そんなある日、チェコの美術館の館長やキュレイター、大使館の人とアトリエで展覧会の打ち合わせをしている時、突然ヨーコさんがやって来た。シルクハットにサングラスの鼻眼鏡、見なれたあのスタイルで。その時のチェコの人達の驚き方は、まるで立ったまま凍結してしまっているかのようだった。

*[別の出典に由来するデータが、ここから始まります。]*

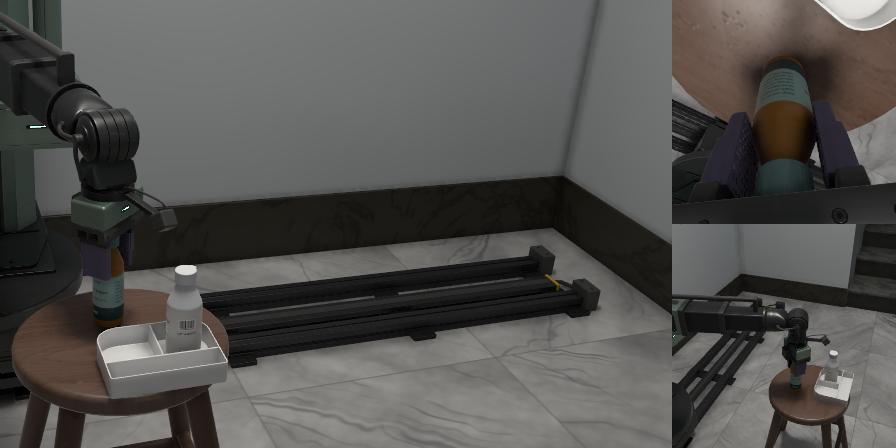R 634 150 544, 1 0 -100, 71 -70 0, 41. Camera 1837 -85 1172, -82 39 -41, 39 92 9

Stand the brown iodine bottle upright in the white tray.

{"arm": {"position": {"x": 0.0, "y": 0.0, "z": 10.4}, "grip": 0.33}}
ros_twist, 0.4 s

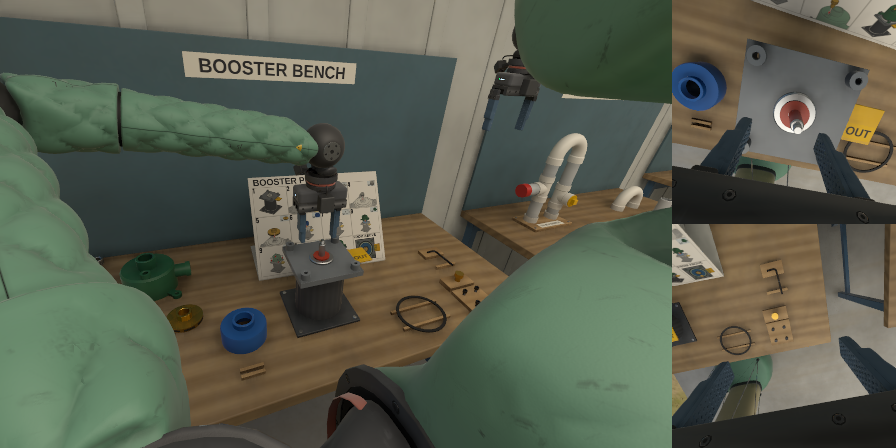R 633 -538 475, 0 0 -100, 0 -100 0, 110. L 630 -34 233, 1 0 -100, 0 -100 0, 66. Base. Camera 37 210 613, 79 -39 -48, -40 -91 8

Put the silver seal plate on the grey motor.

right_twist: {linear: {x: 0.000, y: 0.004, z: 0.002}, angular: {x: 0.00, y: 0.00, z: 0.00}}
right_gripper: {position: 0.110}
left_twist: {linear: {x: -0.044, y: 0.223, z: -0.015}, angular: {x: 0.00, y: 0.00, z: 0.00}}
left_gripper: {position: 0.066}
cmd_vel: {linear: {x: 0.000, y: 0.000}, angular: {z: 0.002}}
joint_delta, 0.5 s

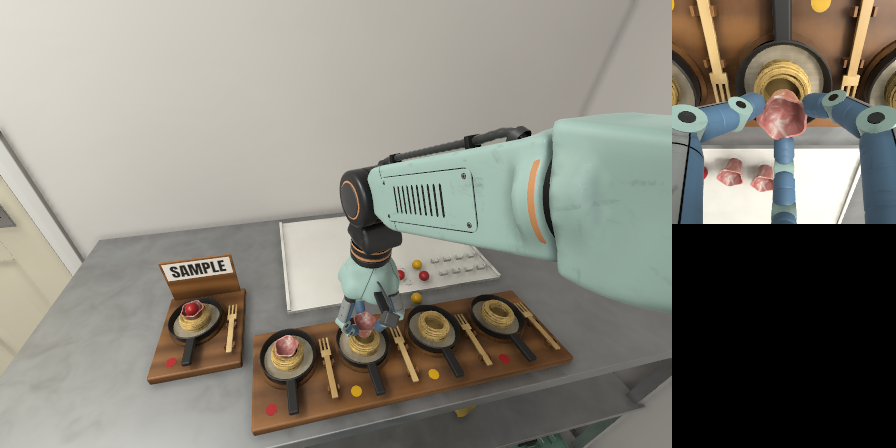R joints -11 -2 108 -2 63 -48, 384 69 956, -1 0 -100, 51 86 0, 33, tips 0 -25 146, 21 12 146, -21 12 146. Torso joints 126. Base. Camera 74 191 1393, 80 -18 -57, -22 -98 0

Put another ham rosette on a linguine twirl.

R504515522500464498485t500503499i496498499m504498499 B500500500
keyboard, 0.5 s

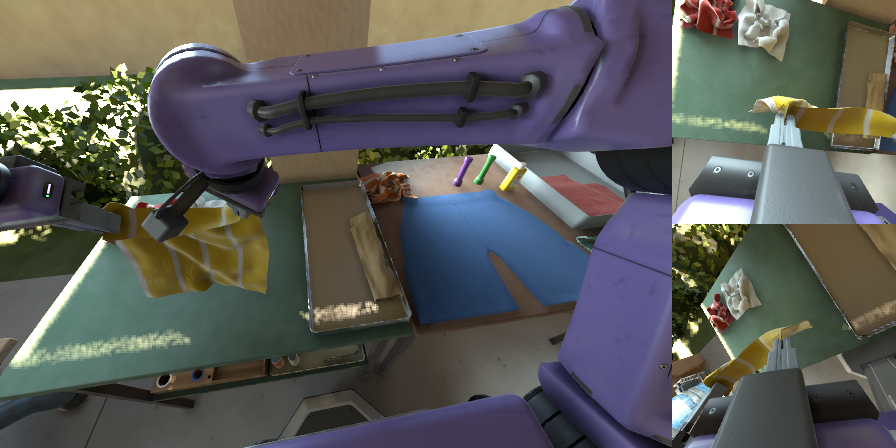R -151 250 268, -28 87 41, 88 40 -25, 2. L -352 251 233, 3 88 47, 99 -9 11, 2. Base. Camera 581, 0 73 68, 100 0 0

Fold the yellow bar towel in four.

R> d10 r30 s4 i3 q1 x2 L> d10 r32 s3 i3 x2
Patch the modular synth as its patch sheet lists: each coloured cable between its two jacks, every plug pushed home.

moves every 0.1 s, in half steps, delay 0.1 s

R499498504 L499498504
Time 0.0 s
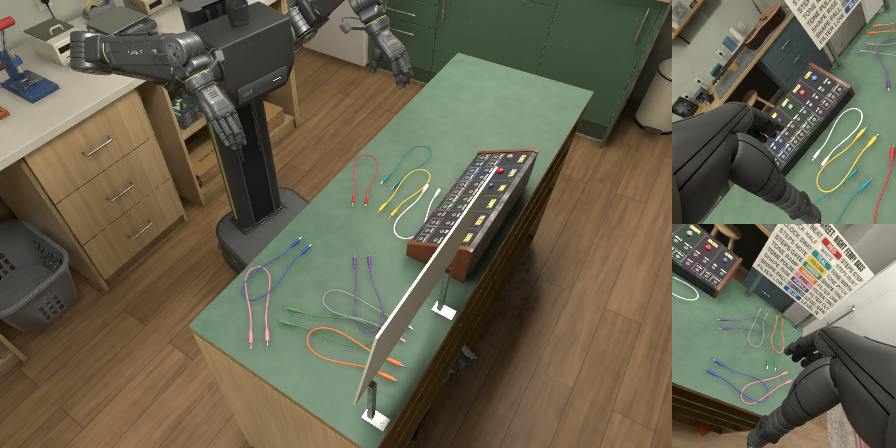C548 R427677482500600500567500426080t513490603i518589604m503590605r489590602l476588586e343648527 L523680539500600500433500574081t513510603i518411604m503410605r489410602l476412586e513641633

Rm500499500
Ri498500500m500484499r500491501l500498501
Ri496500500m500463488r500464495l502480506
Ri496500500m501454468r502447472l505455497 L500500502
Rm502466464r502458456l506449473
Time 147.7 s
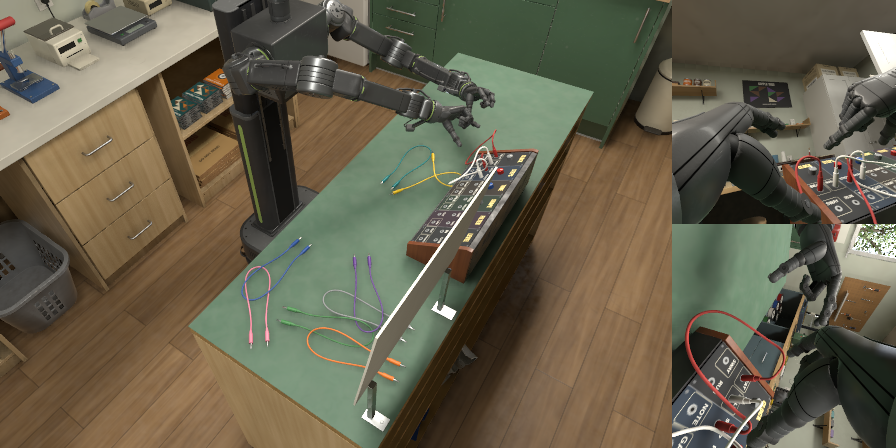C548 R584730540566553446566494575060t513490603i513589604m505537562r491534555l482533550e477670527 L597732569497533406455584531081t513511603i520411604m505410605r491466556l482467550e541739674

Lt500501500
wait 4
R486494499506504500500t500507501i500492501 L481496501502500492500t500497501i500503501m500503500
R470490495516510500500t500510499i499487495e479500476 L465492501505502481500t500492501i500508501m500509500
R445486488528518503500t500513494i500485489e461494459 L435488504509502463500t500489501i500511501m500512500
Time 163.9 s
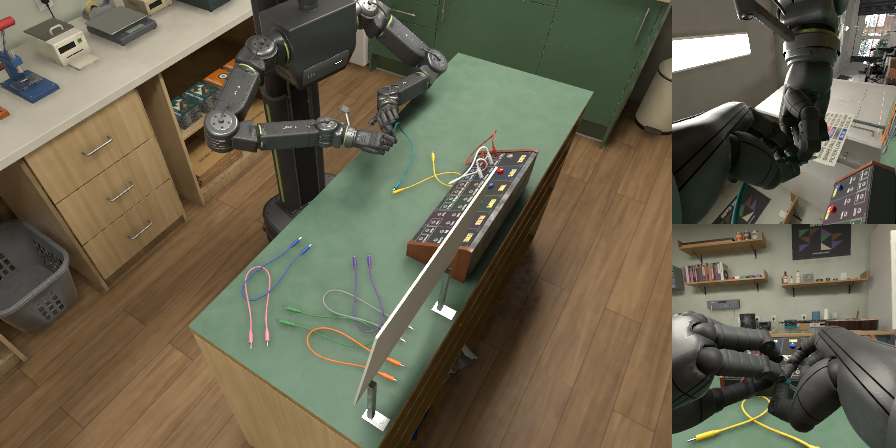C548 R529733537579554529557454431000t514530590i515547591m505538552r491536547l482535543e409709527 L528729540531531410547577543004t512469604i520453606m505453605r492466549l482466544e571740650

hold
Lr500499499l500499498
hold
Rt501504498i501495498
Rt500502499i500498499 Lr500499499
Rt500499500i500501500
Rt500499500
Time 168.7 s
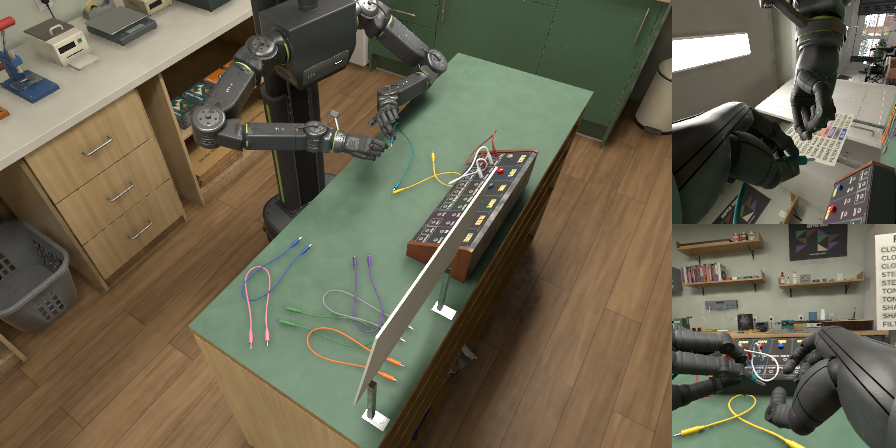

 まさかのまさか、世界の超有名人が現われたものだから、彼等は言葉を失ったままだった。翌日、チェコ大使館から、「こんなスーパースターと友人のヨコオなら、問題なくチェコでの個展はOK!」というおかしな理由で話がすんなり。

コンビニ感覚でニューヨークに来る!?
揺るがないヨーコとの友情

 ヨーコさんが何回アトリエに来たかは憶えていないけれど、とにかく来日の度に遊びに来てくれるのは僕の楽しみのひとつになっていた。

 ヨーコさんが最後に来たのはコロナ禍の寸前だったと思うが、突然ニューヨークから電話があって、「横尾さん、ニューヨークに来ない?」と。

「体調がもうひとつだからヨーコさんがこっちにおいでよ」と答えると、数日後また電話があった。「あなたが来ない、と言うから来たわよ」とまるでコンビニに行くような感じで、その衝動的な行動に僕は腰を抜かすほど驚いた。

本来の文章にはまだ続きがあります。